体は心の犠牲、心は体の犠牲

切れ味良い言葉のナイフ。
今日も磨きが掛かった。
心の殺傷能力高いぜ。
でも、何度突き刺しても心は死なないぜ。
なぜなら体が死なないからな。
本当は心は死んでいるのかもしれない。
でも心は、死んだまま生かされ続ける。
なぜなら、心の生は体の生だからさ。
体が生きているからな。

生きてもいいと思うとき、体は心の犠牲。心が体に合わせなきゃ。
体は心にこういうよ、「あなたのせいで生き辛いよ。毎秒死にたいよ。あなたがしっかりしてくれないから。死にたいけど死ねないよ。わたしは生命を持ってしまった以上、心に頼るしかないの。だって簡単に死ねないから」
心は体に謝るよ、「ごめんね、死にたくさせちゃって。あなたは生きるためのものであるはずなのに…… ごめんね、大多数の人間の心がそうであるように、猿のそれのような何も考えない風景みたいな心になれなくて。心が悪いんだよね。
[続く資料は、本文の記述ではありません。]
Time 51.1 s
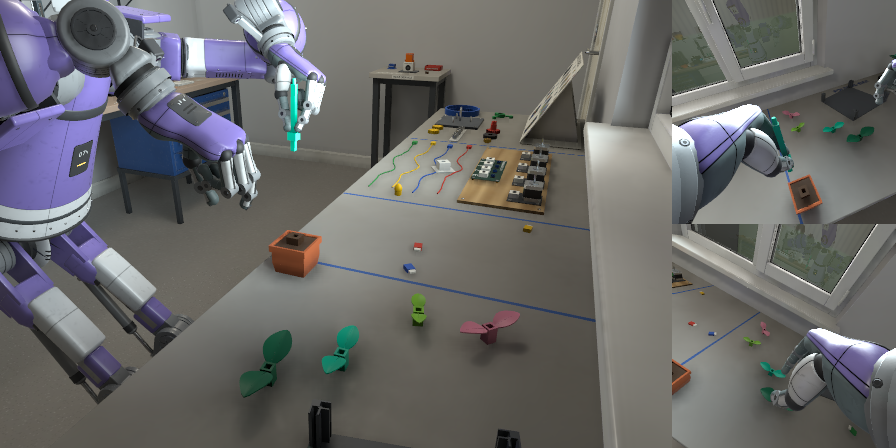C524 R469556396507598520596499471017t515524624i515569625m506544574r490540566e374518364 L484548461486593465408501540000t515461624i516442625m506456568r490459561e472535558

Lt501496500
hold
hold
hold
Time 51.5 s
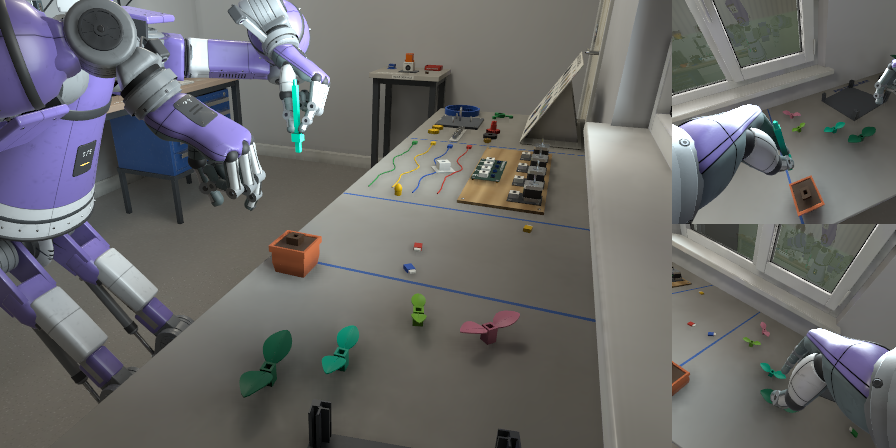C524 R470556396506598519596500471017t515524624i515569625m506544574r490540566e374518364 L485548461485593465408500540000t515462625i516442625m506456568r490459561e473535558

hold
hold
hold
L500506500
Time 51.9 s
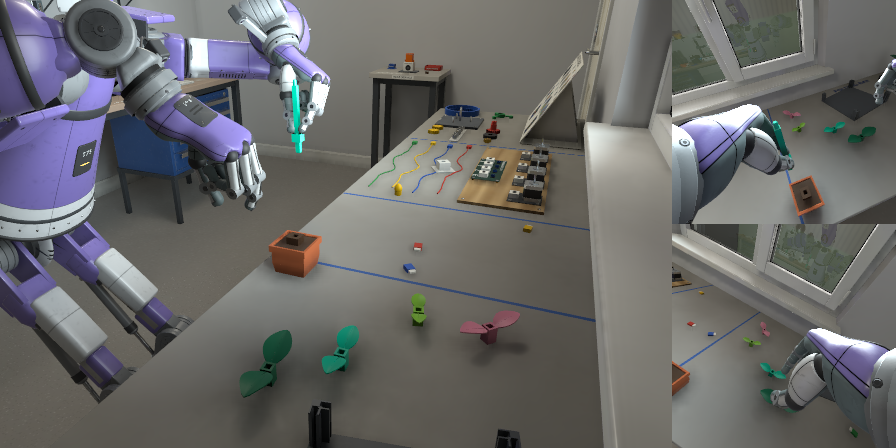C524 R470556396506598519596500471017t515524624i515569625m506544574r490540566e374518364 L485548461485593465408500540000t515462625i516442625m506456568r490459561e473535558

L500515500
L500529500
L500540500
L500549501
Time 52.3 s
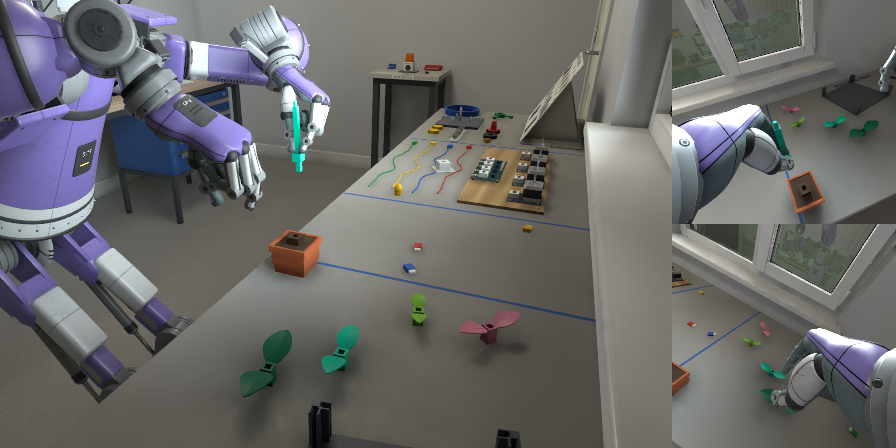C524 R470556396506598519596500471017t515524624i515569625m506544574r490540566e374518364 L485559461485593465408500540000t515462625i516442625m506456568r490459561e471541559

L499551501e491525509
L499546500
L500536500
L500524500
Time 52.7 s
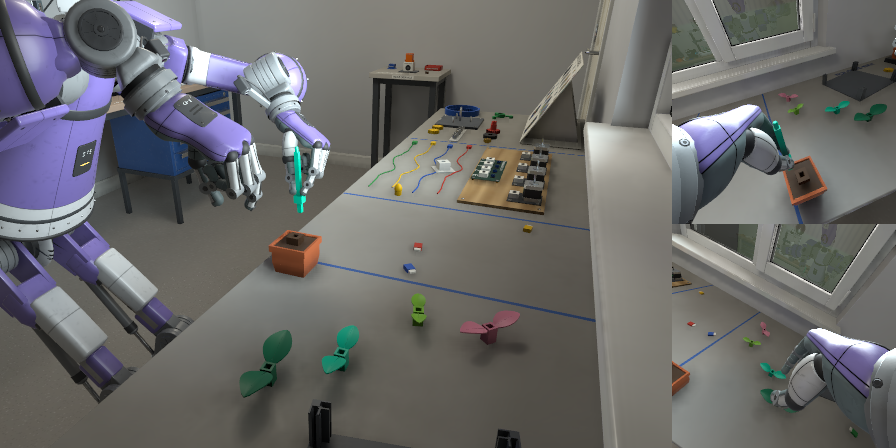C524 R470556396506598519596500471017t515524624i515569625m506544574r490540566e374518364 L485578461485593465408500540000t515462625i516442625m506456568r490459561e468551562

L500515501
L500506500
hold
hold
ごめんね、あなたが生きることに耐えられる心になれなくて。ごめんなさい」

自分が死んでいいと思うとき、心は体の犠牲。体が心に合わせなきゃ。
心は体にこういうよ、「あなたが死ねば終わるんだよ、わたしを持ってしまったあなたは、人間(生物)に向いていないんだ。だから、勇気を振り絞って自殺に踏み込んでくれよ。親を悲しませるのが怖いのか? 親に『あなたが死んだらノイローゼになる』っていわれているのか。だったら、安楽死が合法化されれば楽だよね。要は殺処分さ。人間殺処分。それなら親も納得してくれるでしょう。いや、それでも悲しいか。まあ、自殺よりは受け入れてくれるでしょう…… うまれる選択はできなかったんだから、死ぬ選択くらいさせろよなぁ……」
体は心に謝るよ、「死ななくてごめんね。わたしもあなたの意見に賛成。あなたを一刻も早く楽にさせたいと思っているよ…… それまでは生きのばし……」

どちらも中途半端だ。
心に何の非があったというのだろう。
諸悪の根源は、人間が生命(体)を持ってしまったことだ。そもそも人間に生命は向いていない。人間が誰しも、心が死なない猿とか蟻のようになれれば話は別だけど。人間はそういうわけにはいかないから。心が殺傷されたら終わりの始まりだ。

世界は悲しみでできている、誰かが生きていけないほど。